Now inside the server{} block for your site, let’s add a nice header we can use to ensure our caching is working properly. Adding add_header X-Nginx-Cache $upstream_cache_status; to this section will cause Nginx to output a header we can see to know the cache status. It will be BYPASS, MISS or HIT in response headers.

Next, inside the location block that is handling PHP requests, add the following config options:

# cache key
fastcgi_cache_key "$vary_key$host$request_method$request_uri";

# matches keys_zone in fastcgi_cache_path
fastcgi_cache wordpress;

# don't cache pages defined earlier
fastcgi_no_cache $no_cache;

#defines the default cache time
fastcgi_cache_valid any 10m;

# misc additional settings
fastcgi_cache_use_stale updating error timeout invalid_header http_500;
fastcgi_cache_lock on;
fastcgi_cache_lock_timeout 10s;

The next settings depend on what you want to do. If you are using a CDN and are only exposing author pages then you can use the following settings

# Cache nothing by default
set $no_cache 1;

# Only cache author pages
if ($request_uri ~* "/author/") {
  set $no_cache 0;
}

If instead, you want to cache everything your CDN might miss then you can use this (this is what I use):

# Cache everything by default
set $no_cache 0;

# Don't cache logged in users or commenters
if ( $http_cookie ~* "comment_author_|wordpress_(?!test_cookie)|wp-postpass_" ) {
  set $no_cache 1;
}

# Don't cache the following URLs
if ($request_uri ~* "/(wp-admin/|wp-login.php)") {
  set $no_cache 1;
}

If done correctly then hitting an author page will result in different results depending on the Accept header being used. To verify, take an author page and load it up in a browser. You should get a proper HTML page. Copy the URL out and, using curl, send the following:

curl -I https://dustinrue.com/author/ruedu/ -H "Accept: application/activity+json"

x-nginx-cache: MISS

Your Nginx cache status may already be HIT if someone recently searched for you. It should be HIT if you send the request again.

Debugging

It is important that you debug and properly resolve this endpoint. Failing to do so will result in failed searches of your author/user from ActivityPub clients. To be clear, the following must return different content:

curl -I https://dustinrue.com/author/ruedu
curl -I https://dustinrue.com/author/ruedu -H "Accept: application/activity+json"

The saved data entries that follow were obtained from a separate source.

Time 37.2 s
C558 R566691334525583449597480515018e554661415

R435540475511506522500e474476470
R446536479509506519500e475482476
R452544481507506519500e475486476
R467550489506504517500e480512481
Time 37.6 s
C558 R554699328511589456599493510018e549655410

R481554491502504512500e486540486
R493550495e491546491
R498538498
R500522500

Adjust these URLs for your author page URLs and ensure the first curl returns HTML content while the second one returns JSON content. While writing this post I noticed that the plugin is still outputting that the content type is text/html when it should say application/activity+json. Despite this inconsistency, clients will use the returned content.

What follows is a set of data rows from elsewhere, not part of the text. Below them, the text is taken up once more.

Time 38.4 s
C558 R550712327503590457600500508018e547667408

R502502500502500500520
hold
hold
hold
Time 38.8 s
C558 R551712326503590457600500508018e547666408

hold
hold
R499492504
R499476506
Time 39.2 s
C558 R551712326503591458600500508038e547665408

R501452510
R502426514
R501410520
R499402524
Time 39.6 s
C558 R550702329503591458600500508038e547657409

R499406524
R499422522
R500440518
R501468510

If the curl calls are returning different content, next pay attention to the x-nginx-cache header to ensure that it is actually caching. You can add another utility header to your Nginx config to assist with this:

add_header x-accept $vary_key always;

This add_header will output what value the map landed on so you can ensure things are being picked up properly.

Conclusion

I hope this is enough to help guide you in improving your WordPress + ActivityPub experience.